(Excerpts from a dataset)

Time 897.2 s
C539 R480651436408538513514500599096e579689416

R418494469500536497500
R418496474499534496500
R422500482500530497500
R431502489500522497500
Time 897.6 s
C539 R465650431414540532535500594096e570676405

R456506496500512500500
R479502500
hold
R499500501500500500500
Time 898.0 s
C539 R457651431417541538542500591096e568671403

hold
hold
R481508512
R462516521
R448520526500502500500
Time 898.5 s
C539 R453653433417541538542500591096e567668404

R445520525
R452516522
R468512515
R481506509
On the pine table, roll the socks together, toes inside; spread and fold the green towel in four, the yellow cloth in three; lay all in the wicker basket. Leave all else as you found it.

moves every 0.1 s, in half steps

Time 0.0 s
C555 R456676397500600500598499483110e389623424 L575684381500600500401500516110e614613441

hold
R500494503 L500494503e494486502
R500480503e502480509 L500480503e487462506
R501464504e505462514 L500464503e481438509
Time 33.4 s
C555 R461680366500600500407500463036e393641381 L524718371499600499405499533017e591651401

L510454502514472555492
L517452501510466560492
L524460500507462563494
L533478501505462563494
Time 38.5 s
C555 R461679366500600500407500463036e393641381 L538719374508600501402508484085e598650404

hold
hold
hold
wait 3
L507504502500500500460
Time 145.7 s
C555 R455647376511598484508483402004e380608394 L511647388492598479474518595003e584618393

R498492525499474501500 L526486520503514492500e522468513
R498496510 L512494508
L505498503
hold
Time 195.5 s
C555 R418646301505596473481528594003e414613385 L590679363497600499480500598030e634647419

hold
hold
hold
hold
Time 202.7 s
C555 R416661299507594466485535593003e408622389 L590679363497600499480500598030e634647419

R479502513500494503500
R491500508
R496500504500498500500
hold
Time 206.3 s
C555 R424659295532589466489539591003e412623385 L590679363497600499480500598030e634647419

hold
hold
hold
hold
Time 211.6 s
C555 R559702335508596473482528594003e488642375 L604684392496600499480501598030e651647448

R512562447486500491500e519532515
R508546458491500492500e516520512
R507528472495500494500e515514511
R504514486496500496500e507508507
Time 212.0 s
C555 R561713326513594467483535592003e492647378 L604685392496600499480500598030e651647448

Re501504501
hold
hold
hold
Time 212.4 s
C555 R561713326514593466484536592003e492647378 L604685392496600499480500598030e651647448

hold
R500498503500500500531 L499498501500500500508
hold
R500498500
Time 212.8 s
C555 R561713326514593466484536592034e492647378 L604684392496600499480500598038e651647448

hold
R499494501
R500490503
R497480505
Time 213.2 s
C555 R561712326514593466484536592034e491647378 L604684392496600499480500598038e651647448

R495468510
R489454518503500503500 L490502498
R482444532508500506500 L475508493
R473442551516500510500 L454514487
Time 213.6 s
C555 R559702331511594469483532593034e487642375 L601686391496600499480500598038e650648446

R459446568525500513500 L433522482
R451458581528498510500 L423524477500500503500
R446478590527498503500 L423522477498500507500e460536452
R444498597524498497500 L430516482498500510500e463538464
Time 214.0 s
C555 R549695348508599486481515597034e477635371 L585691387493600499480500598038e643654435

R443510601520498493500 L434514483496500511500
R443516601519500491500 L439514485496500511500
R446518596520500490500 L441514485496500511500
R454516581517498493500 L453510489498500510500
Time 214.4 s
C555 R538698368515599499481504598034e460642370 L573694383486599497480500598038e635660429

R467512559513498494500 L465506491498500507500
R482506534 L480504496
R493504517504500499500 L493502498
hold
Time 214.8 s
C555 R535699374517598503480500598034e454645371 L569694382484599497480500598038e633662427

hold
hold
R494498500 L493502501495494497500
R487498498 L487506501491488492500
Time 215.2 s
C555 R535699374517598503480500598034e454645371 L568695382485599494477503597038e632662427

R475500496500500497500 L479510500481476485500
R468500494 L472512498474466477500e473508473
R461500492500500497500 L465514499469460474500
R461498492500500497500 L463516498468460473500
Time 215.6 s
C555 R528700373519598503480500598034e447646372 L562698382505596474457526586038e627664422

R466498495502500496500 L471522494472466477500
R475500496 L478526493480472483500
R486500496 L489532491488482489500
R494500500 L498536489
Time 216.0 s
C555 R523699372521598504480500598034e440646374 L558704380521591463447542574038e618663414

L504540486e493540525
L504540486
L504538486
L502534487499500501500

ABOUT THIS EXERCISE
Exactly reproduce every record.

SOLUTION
Time 897.2 s
C539 R480651436408538513514500599096e579689416

R418494469500536497500
R418496474499534496500
R422500482500530497500
R431502489500522497500
Time 897.6 s
C539 R465650431414540532535500594096e570676405

R456506496500512500500
R479502500
hold
R499500501500500500500
Time 898.0 s
C539 R457651431417541538542500591096e568671403

hold
hold
R481508512
R462516521
R448520526500502500500
Time 898.5 s
C539 R453653433417541538542500591096e567668404

R445520525
R452516522
R468512515
R481506509
On the pine table, roll the socks together, toes inside; spread and fold the green towel in four, the yellow cloth in three; lay all in the wicker basket. Leave all else as you found it.

moves every 0.1 s, in half steps

Time 0.0 s
C555 R456676397500600500598499483110e389623424 L575684381500600500401500516110e614613441

hold
R500494503 L500494503e494486502
R500480503e502480509 L500480503e487462506
R501464504e505462514 L500464503e481438509
Time 33.4 s
C555 R461680366500600500407500463036e393641381 L524718371499600499405499533017e591651401

L510454502514472555492
L517452501510466560492
L524460500507462563494
L533478501505462563494
Time 38.5 s
C555 R461679366500600500407500463036e393641381 L538719374508600501402508484085e598650404

hold
hold
hold
wait 3
L507504502500500500460
Time 145.7 s
C555 R455647376511598484508483402004e380608394 L511647388492598479474518595003e584618393

R498492525499474501500 L526486520503514492500e522468513
R498496510 L512494508
L505498503
hold
Time 195.5 s
C555 R418646301505596473481528594003e414613385 L590679363497600499480500598030e634647419

hold
hold
hold
hold
Time 202.7 s
C555 R416661299507594466485535593003e408622389 L590679363497600499480500598030e634647419

R479502513500494503500
R491500508
R496500504500498500500
hold
Time 206.3 s
C555 R424659295532589466489539591003e412623385 L590679363497600499480500598030e634647419

hold
hold
hold
hold
Time 211.6 s
C555 R559702335508596473482528594003e488642375 L604684392496600499480501598030e651647448

R512562447486500491500e519532515
R508546458491500492500e516520512
R507528472495500494500e515514511
R504514486496500496500e507508507
Time 212.0 s
C555 R561713326513594467483535592003e492647378 L604685392496600499480500598030e651647448

Re501504501
hold
hold
hold
Time 212.4 s
C555 R561713326514593466484536592003e492647378 L604685392496600499480500598030e651647448

hold
R500498503500500500531 L499498501500500500508
hold
R500498500
Time 212.8 s
C555 R561713326514593466484536592034e492647378 L604684392496600499480500598038e651647448

hold
R499494501
R500490503
R497480505
Time 213.2 s
C555 R561712326514593466484536592034e491647378 L604684392496600499480500598038e651647448

R495468510
R489454518503500503500 L490502498
R482444532508500506500 L475508493
R473442551516500510500 L454514487
Time 213.6 s
C555 R559702331511594469483532593034e487642375 L601686391496600499480500598038e650648446

R459446568525500513500 L433522482
R451458581528498510500 L423524477500500503500
R446478590527498503500 L423522477498500507500e460536452
R444498597524498497500 L430516482498500510500e463538464
Time 214.0 s
C555 R549695348508599486481515597034e477635371 L585691387493600499480500598038e643654435

R443510601520498493500 L434514483496500511500
R443516601519500491500 L439514485496500511500
R446518596520500490500 L441514485496500511500
R454516581517498493500 L453510489498500510500
Time 214.4 s
C555 R538698368515599499481504598034e460642370 L573694383486599497480500598038e635660429

R467512559513498494500 L465506491498500507500
R482506534 L480504496
R493504517504500499500 L493502498
hold
Time 214.8 s
C555 R535699374517598503480500598034e454645371 L569694382484599497480500598038e633662427

hold
hold
R494498500 L493502501495494497500
R487498498 L487506501491488492500
Time 215.2 s
C555 R535699374517598503480500598034e454645371 L568695382485599494477503597038e632662427

R475500496500500497500 L479510500481476485500
R468500494 L472512498474466477500e473508473
R461500492500500497500 L465514499469460474500
R461498492500500497500 L463516498468460473500
Time 215.6 s
C555 R528700373519598503480500598034e447646372 L562698382505596474457526586038e627664422

R466498495502500496500 L471522494472466477500
R475500496 L478526493480472483500
R486500496 L489532491488482489500
R494500500 L498536489
Time 216.0 s
C555 R523699372521598504480500598034e440646374 L558704380521591463447542574038e618663414

L504540486e493540525
L504540486
L504538486
L502534487499500501500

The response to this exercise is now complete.